RICHARD THOMPSON: “The ’60 and ’70s continue to be musically of great interest to people. Although we thought it was very ordinary at the time, it does turn out to have been an exceptional period – a great musical crossroads. I thought I’d just chuck down some reminiscences before I popped my clogs, as they say. Not that I intend to any time soon!

“You think that you remember everything, but when you actually sit down and start to write, stuff comes out that you’d forgotten. I think it helped me, actually. There was a kind of catharsis in writing about that time, which was part joyous – as it is when you’re a teenager – and part painful. You forget about the painful stuff, but that mix is in there, and it was quite extraordinary to go back and really think about it.

“I suppose I was fortunate in the people I gravitated towards. Meeting Simon [Nicol] and Ashley [Hutchings], who became the core of Fairport, was a wonderful thing, and a crucial thing. Very early on, about 1967, I could tell we had some kind of musical future, even if it only lasted a year. That was good enough for me, and I could put off thinking about getting a real job until I was at least 22. Then when Sandy [Denny] joined, that made us a really good band – we felt this was actually something quite transcendental. All we wanted to do was play music to an audience, and it just happened to be that time when the floodgates were opened and so many bands could pass through. We felt that circumstances dragged us along. There was a musical explosion in London – so many different styles were emerging that you could play almost anything and be accepted. You could play folk-rock and be accepted by an audience that also listened to The Crazy World Of Arthur Brown and Pink Floyd. It was all just part of the hippie culture, this underground musical revolution.

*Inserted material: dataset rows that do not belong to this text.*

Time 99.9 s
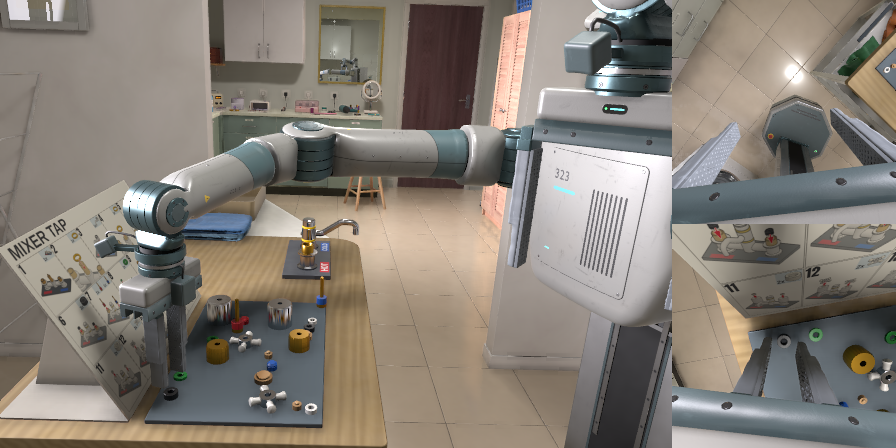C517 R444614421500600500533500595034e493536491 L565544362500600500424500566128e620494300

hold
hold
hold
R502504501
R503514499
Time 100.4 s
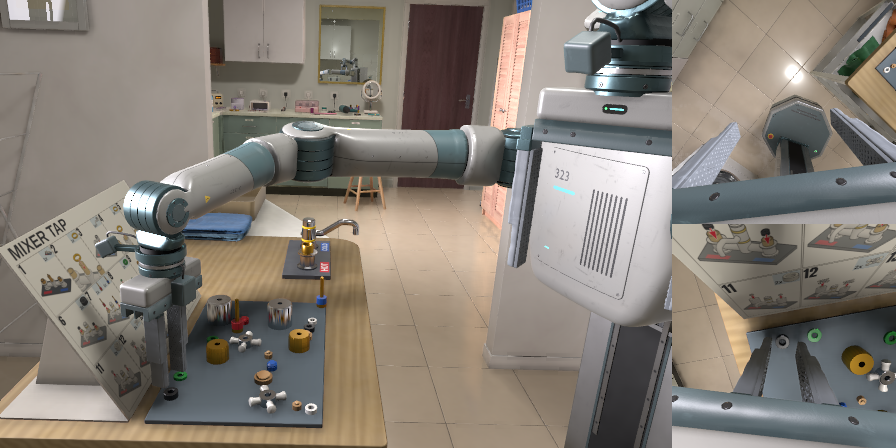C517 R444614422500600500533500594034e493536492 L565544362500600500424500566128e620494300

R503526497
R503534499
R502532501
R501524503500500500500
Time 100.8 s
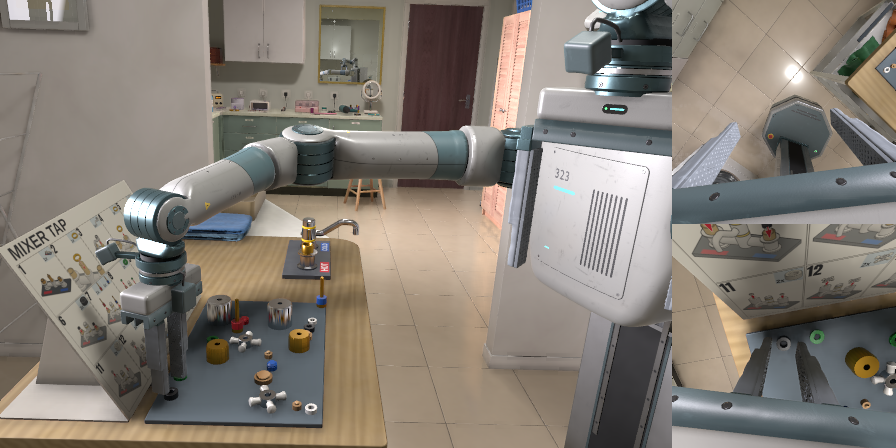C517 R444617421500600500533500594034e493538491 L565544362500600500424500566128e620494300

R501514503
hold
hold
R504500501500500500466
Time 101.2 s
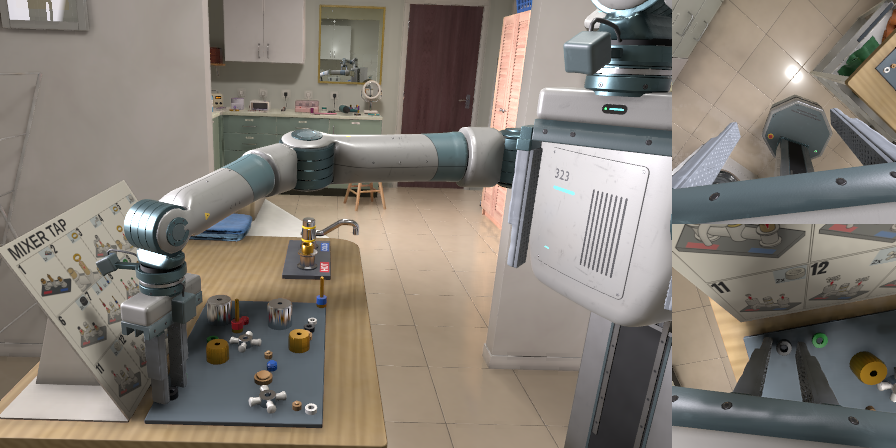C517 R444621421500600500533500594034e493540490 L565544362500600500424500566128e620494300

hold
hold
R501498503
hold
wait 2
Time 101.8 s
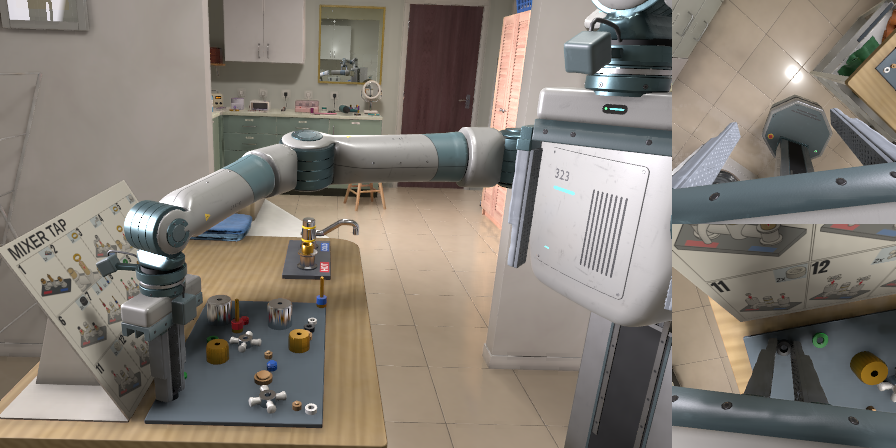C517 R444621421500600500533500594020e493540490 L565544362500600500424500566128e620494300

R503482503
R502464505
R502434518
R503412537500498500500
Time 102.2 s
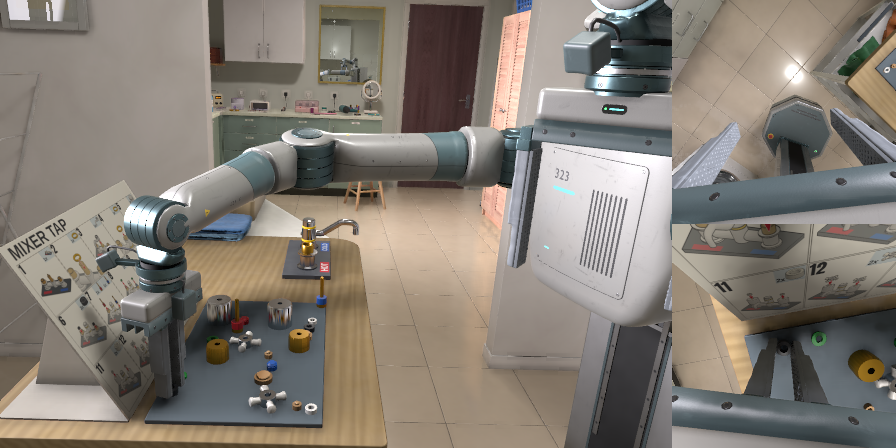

“The scene was a real community – people would help each other out, lend each other gear, tow each other back down the M1. Now people say, ‘My God, you played with Hendrix?’ But at the time it didn’t seem that exceptional because he would jam with a lot of people. Musicians weren’t really celebrities back in those days; that came later.

“I had to be cajoled into starting the book, but once I started I really enjoyed the writing process. You can write a song in 10 minutes – I’m not saying it’s always that quick, but it’s a much swifter and less detailed process. You can be a lot more abstract and poetic in songwriting, you don’t have to fill in the gaps. Writing prose, you have to be more linear. It takes structure, more discipline. I tried to write for at least a few hours a day. And as much as I enjoyed the writing process, I hated the editorial process – handing it over to other people. Having not been edited ever as a songwriter, that came as a bit of a shock. Suddenly you have to justify yourself to other people!

“There are a couple of songs I’ve written since finishing the book that seem to be reflective of that time period. I often refer back to earlier times because songwriting is almost a decoding of your own life. So I’ve done a couple of things that have been, I suppose, brought up by the process. I don’t know about laid to rest, that sounds a bit too final – or pretentious! But it’s helped me to put some events from the ’60s and ’70s into perspective.”